The importance of becoming aware of this involves our consciousness.  If we are not aware of our conditioning, we may have difficulty realizing that we are creating a kind of predetermined answer by the way we think out our questions.  If we are unaware that the punishment our strict and authoritative parent gave us as a child when we exhibited creativity in our thoughts is now part of our ongoing self suppression of our imagination, we may miss the part where we are succumbing to institutional thought patterns without giving it proper doubt and questioning, and thus succumbing to the words of a leader who we fail to doubt and question.

Now, back to the topic, the categorical.  In this case, fossil fuel investment takes a nosedive, while renewable investments are on the rise.  What does that mean in the big ecological systemic relationship picture?  

In the big picture, not only do we have this problem of rising CO2 in the atmosphere, caused by human activity that is always directly related to employing energy for those activities (that's a simple law of physics that cannot be repealed nor avoided), we also have a range of ecological disasters related to a de-speciation of many regional and local ecologies that humans have invaded and transformed for specifics related to their species without consideration for their systemic ramifications.  The climate is not the driver of this rapidly accelerating process but merely one of the consequences.  This is being noted now as a mass extinction, which our science tells us from extensive investigation, is only the sixth one ever to occur since life emerged on this planet.  This may be the first one ever to be caused by a single species, rather than some catastrophic geological event.  

The key factor in this mass extinction cause is a choice-driven way of life by one species, humans.  And that's, again, where our consciousness comes in.  If civilization is a human choice, not a DNA-driven way of organizing ourselves, as we see in, say, bee hives, then it follows that we may have some choice about whether we want to participate in causing a global mass extinction of species, with truly unknown -- in its full systemic detail, though clearly catastrophically probable -- consequences.
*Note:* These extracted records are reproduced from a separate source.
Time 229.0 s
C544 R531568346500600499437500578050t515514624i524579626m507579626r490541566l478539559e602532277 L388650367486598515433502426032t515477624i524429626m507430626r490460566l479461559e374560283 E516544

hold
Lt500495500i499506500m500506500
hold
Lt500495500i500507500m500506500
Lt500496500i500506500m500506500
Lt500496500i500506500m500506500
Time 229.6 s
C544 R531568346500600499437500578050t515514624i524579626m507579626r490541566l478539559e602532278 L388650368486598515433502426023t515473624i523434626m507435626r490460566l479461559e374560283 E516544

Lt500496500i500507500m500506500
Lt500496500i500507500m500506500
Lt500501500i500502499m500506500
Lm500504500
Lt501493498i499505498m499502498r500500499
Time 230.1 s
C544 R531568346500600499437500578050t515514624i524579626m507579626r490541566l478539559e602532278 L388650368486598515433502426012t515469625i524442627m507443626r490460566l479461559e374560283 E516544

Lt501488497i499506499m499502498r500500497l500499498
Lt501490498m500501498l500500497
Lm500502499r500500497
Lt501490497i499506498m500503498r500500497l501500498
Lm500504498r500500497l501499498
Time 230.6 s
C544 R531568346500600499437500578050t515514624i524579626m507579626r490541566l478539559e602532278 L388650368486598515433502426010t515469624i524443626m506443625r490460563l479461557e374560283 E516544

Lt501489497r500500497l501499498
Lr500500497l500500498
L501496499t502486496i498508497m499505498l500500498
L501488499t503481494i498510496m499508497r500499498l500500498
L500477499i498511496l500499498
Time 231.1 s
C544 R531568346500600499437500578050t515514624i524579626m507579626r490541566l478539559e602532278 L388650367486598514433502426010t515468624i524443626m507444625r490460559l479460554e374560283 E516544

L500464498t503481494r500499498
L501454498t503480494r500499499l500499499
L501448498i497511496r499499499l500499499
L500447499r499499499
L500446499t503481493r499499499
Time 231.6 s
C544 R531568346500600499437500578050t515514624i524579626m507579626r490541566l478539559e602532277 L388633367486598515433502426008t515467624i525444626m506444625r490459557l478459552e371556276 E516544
So here's the thought.  In specifics it's held that replacing fossil fuels with renewables is a good thing for diminishing climate changes being caused by mounting levels of CO2 in the atmosphere.  But if there's so much more involved than climate change, is there not more that needs to change than just replacing fossil fuels with renewables? ...Provided that's even possible, which is another searing and daunting question.  Don't we need to be thinking about how we live as well?  Don't we need to be thinking about maybe how we look at our biosphere, our local environments, and how our way of living brings us into relationship with that?  That is what I mean by a revolution of thinking by changing our thought paradigm itself.  Changing from one that looks at specifics without much consideration for the whole and the consequences of those specifics. Changing to what? I'm calling that what revolution: 'ecological thinking.'  And if we need to be doing that, then we need to become conscious of it, and in being conscious we can begin to open our imaginative capacities and wonder how we go about transforming the way we think from this predetermining particulating, objectifying process that continues to produce the same conclusions, over and over, which include the same hubristic preconceptions that we are somehow advancing, progressing as a species, to a perspective that's entirely new.  

 

I guess coming to that understanding would be the structure of a humanific revolution.